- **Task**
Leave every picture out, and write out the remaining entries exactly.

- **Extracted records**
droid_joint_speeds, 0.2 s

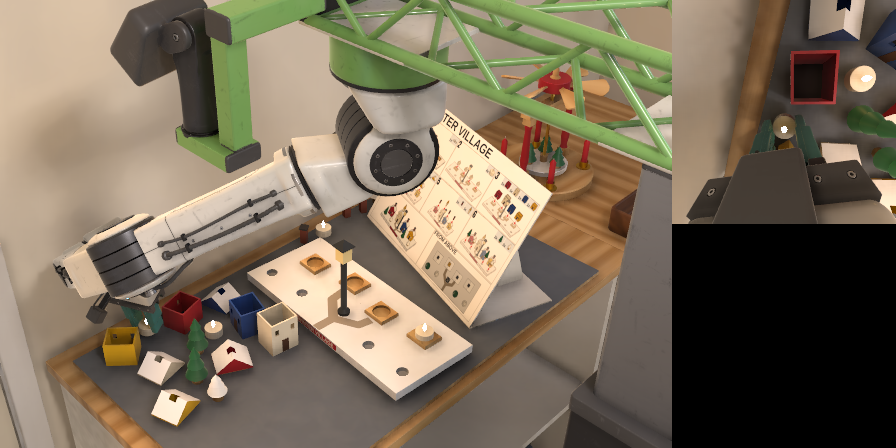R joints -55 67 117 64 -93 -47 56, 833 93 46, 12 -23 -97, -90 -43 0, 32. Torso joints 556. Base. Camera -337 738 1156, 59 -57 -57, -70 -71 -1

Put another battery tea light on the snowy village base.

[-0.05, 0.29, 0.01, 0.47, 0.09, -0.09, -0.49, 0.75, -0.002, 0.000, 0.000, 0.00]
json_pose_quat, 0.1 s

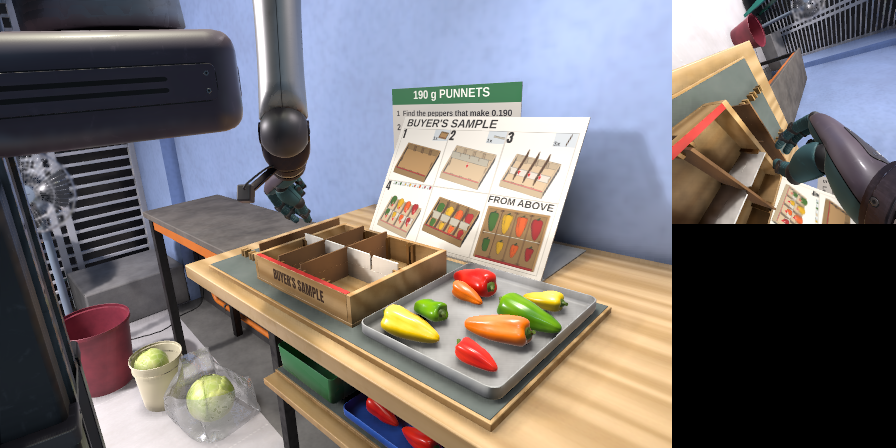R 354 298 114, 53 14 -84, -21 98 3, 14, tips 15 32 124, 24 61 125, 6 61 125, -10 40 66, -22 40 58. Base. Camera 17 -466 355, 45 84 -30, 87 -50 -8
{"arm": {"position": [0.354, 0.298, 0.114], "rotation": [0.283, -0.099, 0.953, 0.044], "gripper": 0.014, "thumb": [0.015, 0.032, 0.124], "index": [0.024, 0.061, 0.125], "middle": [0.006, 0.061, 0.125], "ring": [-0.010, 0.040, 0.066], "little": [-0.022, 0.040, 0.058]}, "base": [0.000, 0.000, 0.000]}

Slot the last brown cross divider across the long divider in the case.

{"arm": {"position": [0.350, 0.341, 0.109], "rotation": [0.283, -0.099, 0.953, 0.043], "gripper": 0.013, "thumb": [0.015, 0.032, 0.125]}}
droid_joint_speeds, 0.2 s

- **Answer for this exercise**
droid_joint_speeds, 0.2 s

R joints -55 67 117 64 -93 -47 56, 833 93 46, 12 -23 -97, -90 -43 0, 32. Torso joints 556. Base. Camera -337 738 1156, 59 -57 -57, -70 -71 -1

Put another battery tea light on the snowy village base.

[-0.05, 0.29, 0.01, 0.47, 0.09, -0.09, -0.49, 0.75, -0.002, 0.000, 0.000, 0.00]
json_pose_quat, 0.1 s

R 354 298 114, 53 14 -84, -21 98 3, 14, tips 15 32 124, 24 61 125, 6 61 125, -10 40 66, -22 40 58. Base. Camera 17 -466 355, 45 84 -30, 87 -50 -8
{"arm": {"position": [0.354, 0.298, 0.114], "rotation": [0.283, -0.099, 0.953, 0.044], "gripper": 0.014, "thumb": [0.015, 0.032, 0.124], "index": [0.024, 0.061, 0.125], "middle": [0.006, 0.061, 0.125], "ring": [-0.010, 0.040, 0.066], "little": [-0.022, 0.040, 0.058]}, "base": [0.000, 0.000, 0.000]}

Slot the last brown cross divider across the long divider in the case.

{"arm": {"position": [0.350, 0.341, 0.109], "rotation": [0.283, -0.099, 0.953, 0.043], "gripper": 0.013, "thumb": [0.015, 0.032, 0.125]}}
droid_joint_speeds, 0.2 s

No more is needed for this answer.